Em segundo lugar, em que pese ações adotadas pelo governo federalista em resposta à crise ambiental, porquê a recém-anunciada Medida Provisória que cria o regimento jurídico da emergência climática, a opção pelo uso de militares no combate às queimadas verbalizada pelo presidente Lula, somada ao recorrente trabalho das forças nesse tipo de operação, acarreta necessariamente um contexto caracterizado pelo denomino de sequestro orçamentário. Sendo a disputa orçamentária sobretudo uma disputa por recursos limitados, por lógica a alocação de recursos numa dada extensão da gestão pública implicaria, pelo menos, a indisponibilidade a uma outra.

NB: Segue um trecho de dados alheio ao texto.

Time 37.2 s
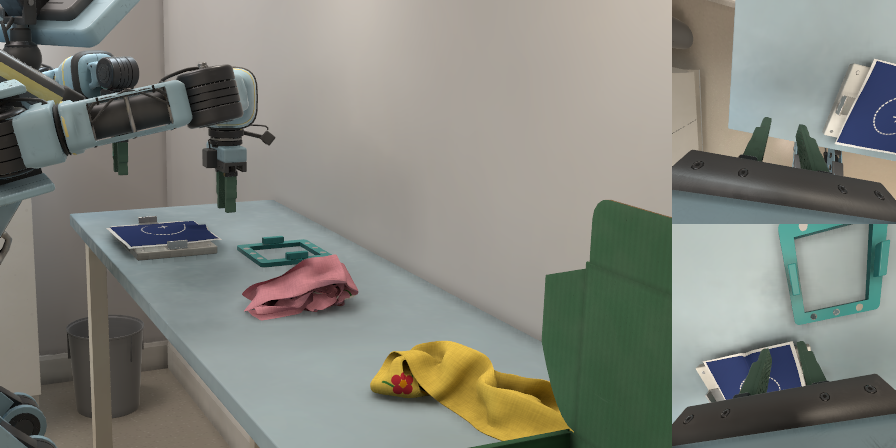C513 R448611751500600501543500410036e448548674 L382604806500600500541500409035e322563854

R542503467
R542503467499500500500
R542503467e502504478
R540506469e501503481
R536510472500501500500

Dentre as declarações mais recorrentes quando se fala na premência de uma resposta articulada à emergência climática, um dos principais pontos levantados é justamente a falta de orçamento suficiente para o do Ministério do Meio Envolvente e Mudança Climática. Nesse sentido, parece-me que a escolha racional diante dos desastres ambientais que nos abatem seria pelo fortalecimento dos organismos competentes para mourejar com as catástrofes que enfrentamos. Das enchentes no Rio Grande do Sul às queimadas que se espalham pelo país, há instituições de Estado com histórico e perícia para mourejar com isso. Os órgãos do Sistema Vernáculo de Proteção e Resguardo Social, o Corpo de Bombeiros, o IBAMA, o ICMBio e até mesmo o INCRA são organismos muito mais adequados para responder ao cenário em tela.
Se é perceptível que a crise climática e os consequentes desastres ambientais exigem ampla mobilização do Estado, é perceptível também que há décadas reproduzimos padrões de alocação orçamentária que reforça a malversação do quantia público ao mesmo tempo que enfraquece os organismos cuja função precípua é atuar na resposta a essas questões.

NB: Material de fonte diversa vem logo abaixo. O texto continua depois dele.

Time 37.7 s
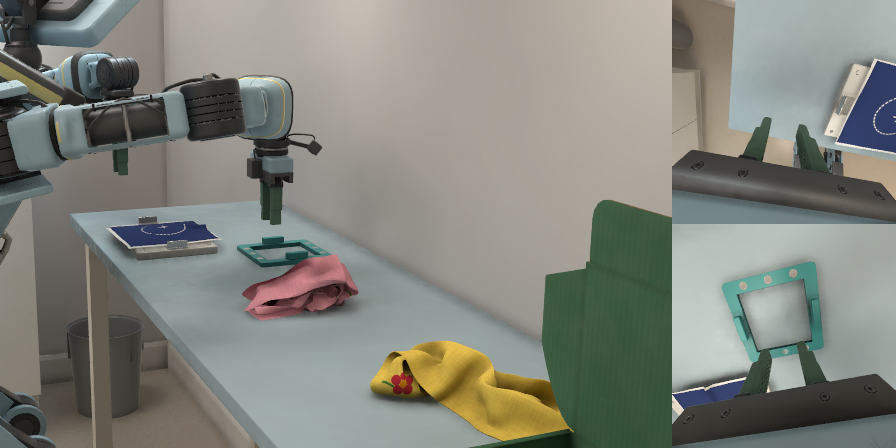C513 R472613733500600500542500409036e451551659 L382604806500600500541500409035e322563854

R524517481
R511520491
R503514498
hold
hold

E esse é o terceiro motivo pelo qual argumentamos contra o recurso às forças armadas para mourejar com a crise ambiental. Diante das graves consequências da emergência climática, é urgente volver o desmonte dos organismos dedicados à taxa ambiental no Brasil, certamente aprofundado durante o governo Bolsonaro, mas fomentando historicamente pelos interesses do agronegócio brasiliano em seu extrativismo predatório. É urgente, pois, prometer orçamento adequado para realização das tarefas de tais organismos, não só perante tragédias, mas de forma permanente.
Temos, portanto, um duplo distúrbio. Do ponto de vista da política ambiental, a consequência do recurso às forças armadas é o esgotamento da estrutura de Estado voltada à implementação da política ambiental, principalmente as respostas necessárias à emergência climática. Do ponto de vista da política de Resguardo, as forças armadas brasileiras se distanciam cada vez mais da atividade que justifica sua existência e, ao mesmo tempo, ampliam sua ocupação do Estado pela via orçamentária.

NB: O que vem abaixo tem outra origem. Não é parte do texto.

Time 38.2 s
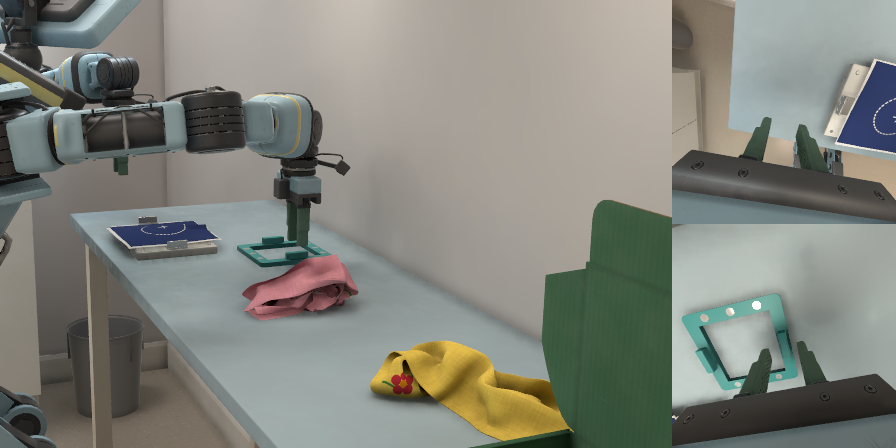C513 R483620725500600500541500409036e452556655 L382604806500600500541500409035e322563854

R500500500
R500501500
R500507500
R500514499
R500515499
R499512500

Assim, esse texto deve ser visto porquê um alerta para que não aprofundemos ainda mais os erros que vêm sendo cometidos tanto do ponto de vista da política ambiental quanto no que diz reverência às relações do governo com as forças armadas. O inchaço das fileiras não pode servir de argumento para que sejam empregados em toda e qualquer atividade da gestão pública. Por fim, não se combate queimadas com fuzis.